Iteration through File.file? misses entries for which File.file?(entry) == true

Hello everyone,

I’m new to Ruby, so I’m most likely making an elementary mistake.
However, searching Google didn’t help me find my answer, and after
mucking around with irb I still haven’t figured it out.

I wrote a method that was intended to take all of the files in a given
directory and put them into an array. Here’s the code I wrote:

def getFiles(dir)
pwdFiles = Array.new

Dir.foreach(dir) do |entry|
    pwdFiles.push(entry) if File.file?(entry) == true
end

end

This works fine when called on the working directory — that is,
getFiles(Dir.pwd). However, when I call it on a subdirectory — for
example, getFiles(“doc”) — it only returns one file. I tested to
make sure that the files being ignored in the subdirectory actually
gave “true” when tested with File.file?(entry), which they do.

Anyone know what I’m doing wrong?

Kyle

Kyle Barbour wrote:

Hello everyone,

I’m new to Ruby, so I’m most likely making an elementary mistake.
However, searching Google didn’t help me find my answer, and after
mucking around with irb I still haven’t figured it out.

I wrote a method that was intended to take all of the files in a given
directory and put them into an array. Here’s the code I wrote:

def getFiles(dir)
pwdFiles = Array.new

Dir.foreach(dir) do |entry|
    pwdFiles.push(entry) if File.file?(entry) == true
end

end

This works fine when called on the working directory — that is,
getFiles(Dir.pwd). However, when I call it on a subdirectory — for
example, getFiles(“doc”) — it only returns one file. I tested to
make sure that the files being ignored in the subdirectory actually
gave “true” when tested with File.file?(entry), which they do.

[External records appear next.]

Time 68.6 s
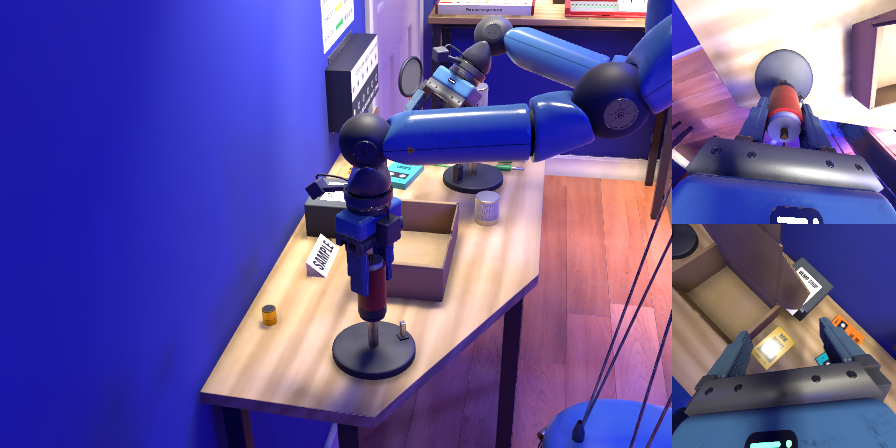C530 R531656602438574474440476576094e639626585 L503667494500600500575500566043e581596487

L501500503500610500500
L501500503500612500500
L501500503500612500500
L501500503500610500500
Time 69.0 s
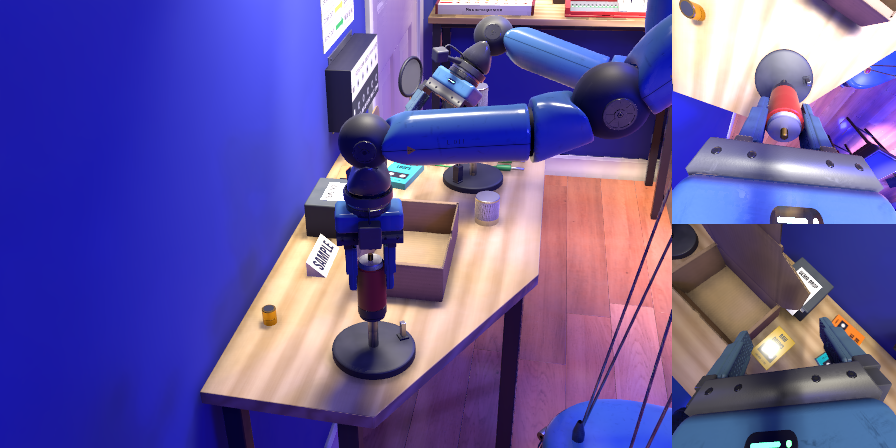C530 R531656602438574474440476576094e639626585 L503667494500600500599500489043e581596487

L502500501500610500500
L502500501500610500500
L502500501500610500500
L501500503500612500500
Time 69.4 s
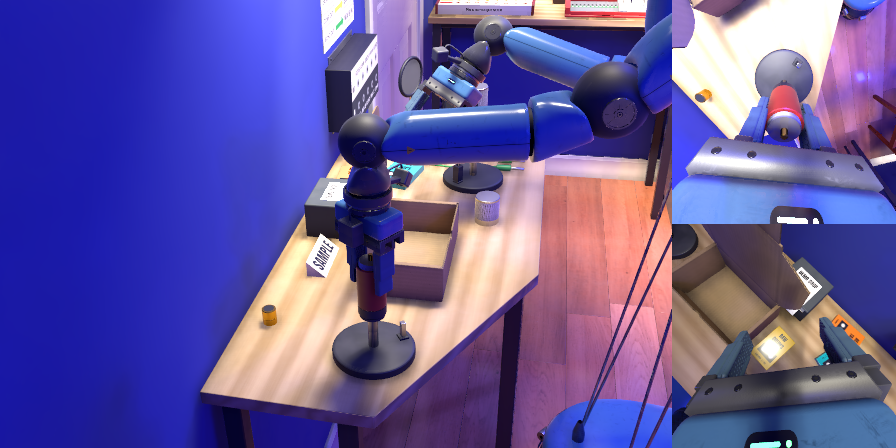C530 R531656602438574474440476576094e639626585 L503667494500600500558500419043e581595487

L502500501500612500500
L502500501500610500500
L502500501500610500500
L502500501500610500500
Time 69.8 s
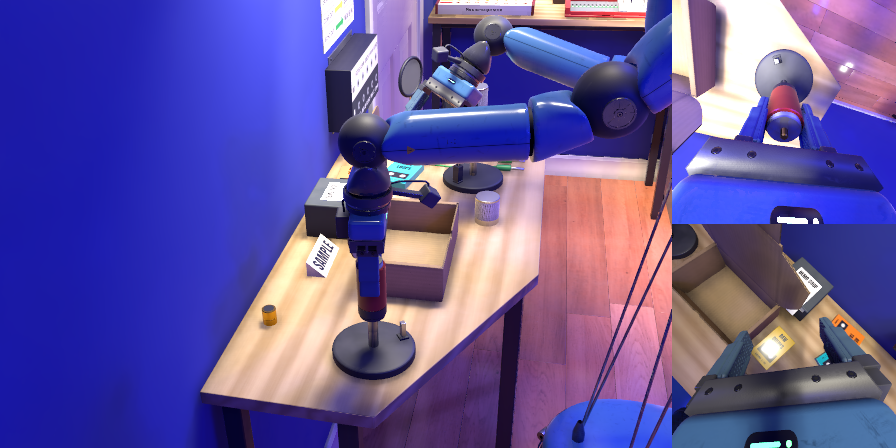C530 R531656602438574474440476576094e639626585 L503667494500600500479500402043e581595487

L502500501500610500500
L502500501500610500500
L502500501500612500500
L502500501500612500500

Anyone know what I’m doing wrong?

I’m guessing you need to add this line to the end of your method:

return pwdFiles

or just

pwdFiles

since the return value of a method is the value of the last expression
evaluated.

As an alternative, Dir[“etc/*”] builds an Array directly. So you could
have:

def get_files(dir)
Dir["#{dir}/*"].select { |x| File.file?(x) }
end

(Aside: getFiles works fine, but get_files is a more conventional Ruby
method name. Use CamelCase for constants/classes)

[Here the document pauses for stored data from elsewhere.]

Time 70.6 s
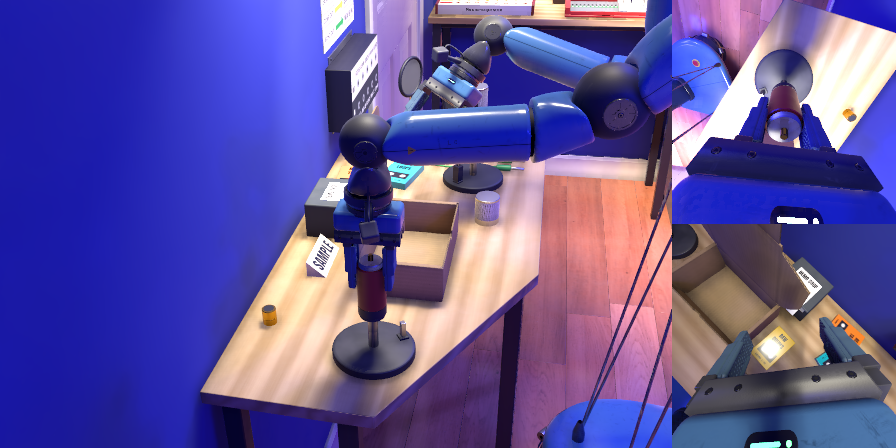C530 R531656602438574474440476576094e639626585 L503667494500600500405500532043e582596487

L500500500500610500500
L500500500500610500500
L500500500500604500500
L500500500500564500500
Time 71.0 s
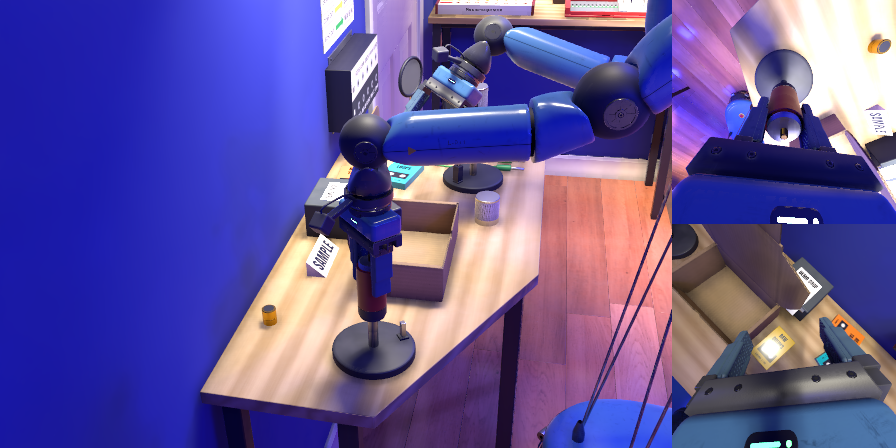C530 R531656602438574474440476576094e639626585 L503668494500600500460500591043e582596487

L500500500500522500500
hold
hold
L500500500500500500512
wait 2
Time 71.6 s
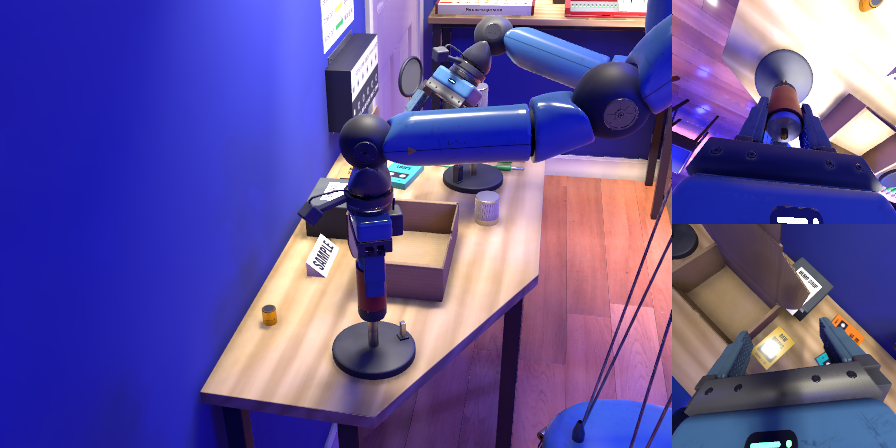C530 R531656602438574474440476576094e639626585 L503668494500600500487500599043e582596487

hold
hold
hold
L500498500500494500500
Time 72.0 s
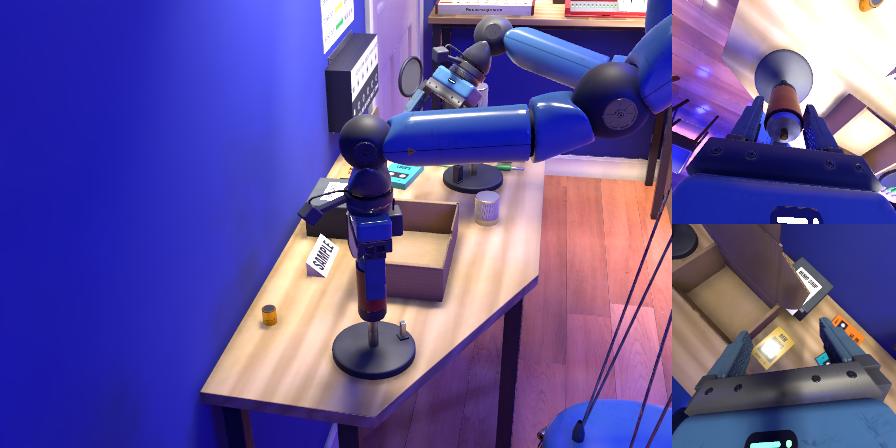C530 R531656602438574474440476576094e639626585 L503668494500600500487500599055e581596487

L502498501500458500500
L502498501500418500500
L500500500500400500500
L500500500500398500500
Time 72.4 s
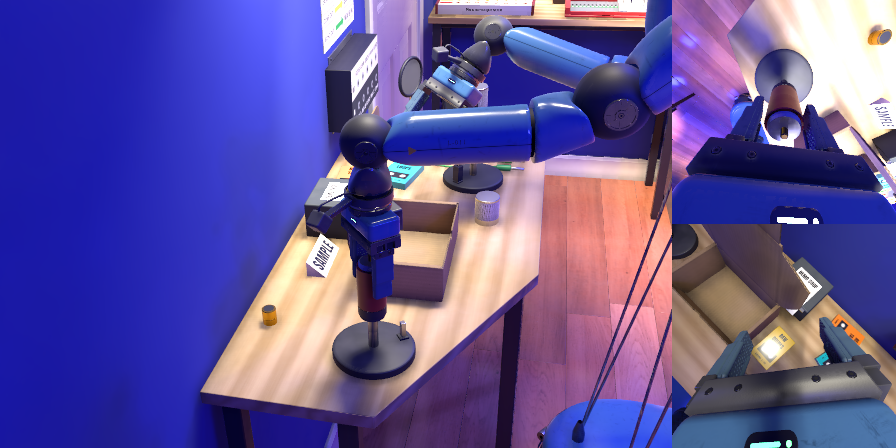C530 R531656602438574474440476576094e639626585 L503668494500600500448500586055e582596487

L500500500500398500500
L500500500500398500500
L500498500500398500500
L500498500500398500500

Oh, and another hint: try things out in irb to find out what’s
happening.

/$ irb --simple-prompt

Dir.chdir("/")
=> 0

Dir.foreach(“etc”) { |x| puts x }
.

fstab
X11
<>
=> nil

    pwdFiles.push(entry) if File.file?(entry) == true

While not an answer to your question, I thought I’d comment on the line
above – you don’t need to add the “== true”.

pwdFiles.push(entry) if File.file?(entry)

A little more:

Now, this is just me, but I also try to avoid writing negative logic…
if I wanted only the items where File.file?(entry) was false, I would
write:

pwdFiles.push(entry) unless File.file?(entry)

instead of

pwdFiles.push(entry) if not File.file?(entry)
or
pwdFiles.push(entry) if File.file?(entry) == false

Please note: this is all just personal preference – your code will work
just fine. I only mention it as you indicated you were new, and I
thought I’d share.

James H.on wrote:

The symbolic constant for truth is True, not true.

That is incorrect, as 5 seconds with irb will show you.

$ irb --simple-prompt

true
=> true

True
NameError: uninitialized constant True
from (irb):2

(You may have been thinking of TrueClass and FalseClass, perhaps?)

In either case, because File.file? returns either True or False, you can
drop the comparison:

It returns true or false, but yes the comparison can be removed.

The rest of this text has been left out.